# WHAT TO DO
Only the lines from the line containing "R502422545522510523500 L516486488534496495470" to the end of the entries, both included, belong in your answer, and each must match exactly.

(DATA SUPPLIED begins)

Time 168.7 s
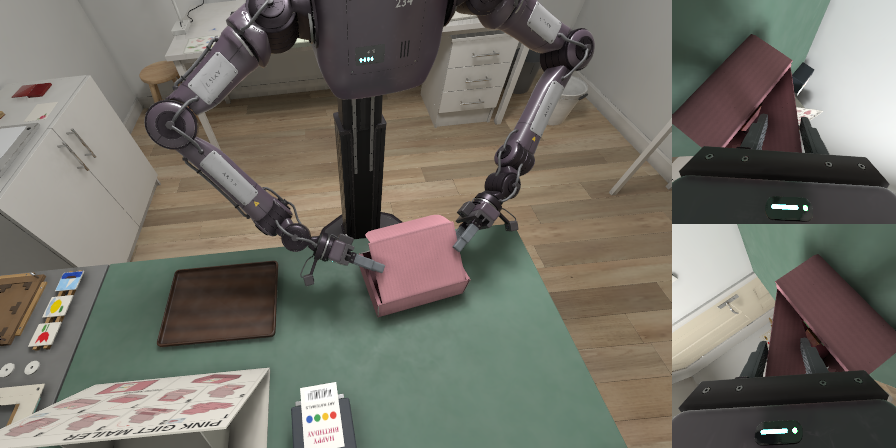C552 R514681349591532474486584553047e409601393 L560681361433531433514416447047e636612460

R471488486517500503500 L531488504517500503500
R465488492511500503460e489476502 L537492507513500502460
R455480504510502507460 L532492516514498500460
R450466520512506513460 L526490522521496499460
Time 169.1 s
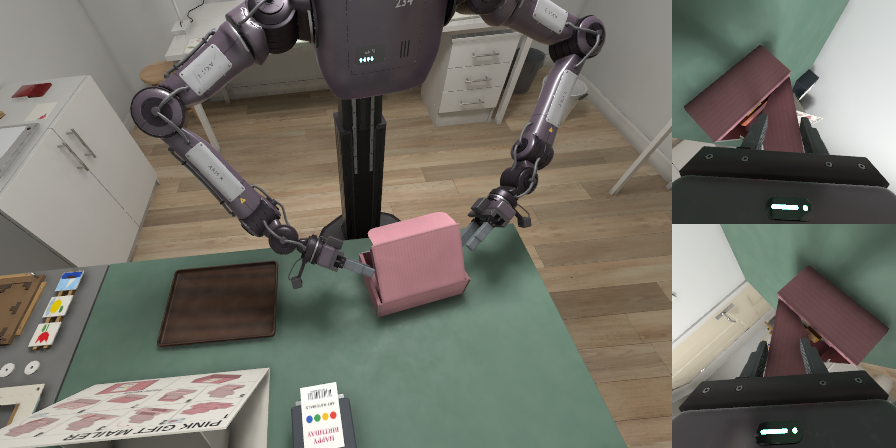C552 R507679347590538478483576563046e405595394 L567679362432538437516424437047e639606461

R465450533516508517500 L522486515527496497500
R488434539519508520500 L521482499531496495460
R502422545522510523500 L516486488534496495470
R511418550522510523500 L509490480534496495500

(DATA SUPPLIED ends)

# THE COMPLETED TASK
R502422545522510523500 L516486488534496495470
R511418550522510523500 L509490480534496495500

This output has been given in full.